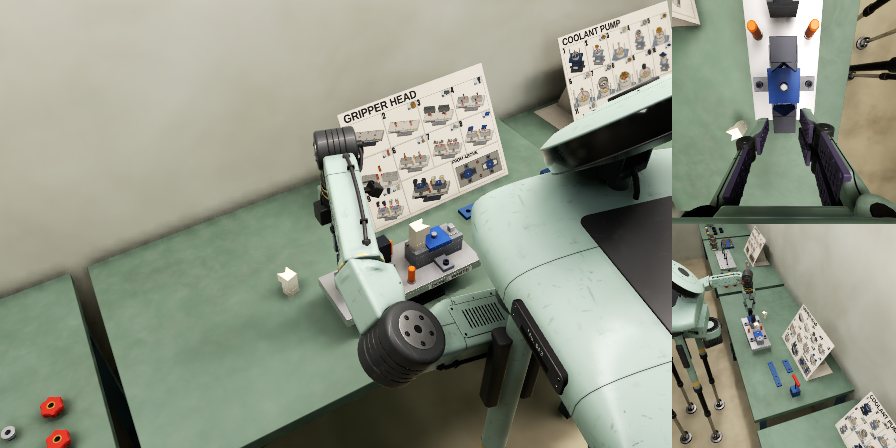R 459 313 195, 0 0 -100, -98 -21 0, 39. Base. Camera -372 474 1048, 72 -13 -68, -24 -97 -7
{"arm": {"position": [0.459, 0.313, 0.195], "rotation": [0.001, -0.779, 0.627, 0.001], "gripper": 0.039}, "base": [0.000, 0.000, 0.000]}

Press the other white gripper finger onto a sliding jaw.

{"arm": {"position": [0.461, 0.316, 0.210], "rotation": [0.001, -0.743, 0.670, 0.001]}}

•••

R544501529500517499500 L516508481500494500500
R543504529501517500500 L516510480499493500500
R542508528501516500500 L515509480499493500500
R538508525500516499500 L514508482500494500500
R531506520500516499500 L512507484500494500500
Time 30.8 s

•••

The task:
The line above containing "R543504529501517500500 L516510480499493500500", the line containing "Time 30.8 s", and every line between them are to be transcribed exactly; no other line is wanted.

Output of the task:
R543504529501517500500 L516510480499493500500
R542508528501516500500 L515509480499493500500
R538508525500516499500 L514508482500494500500
R531506520500516499500 L512507484500494500500
Time 30.8 s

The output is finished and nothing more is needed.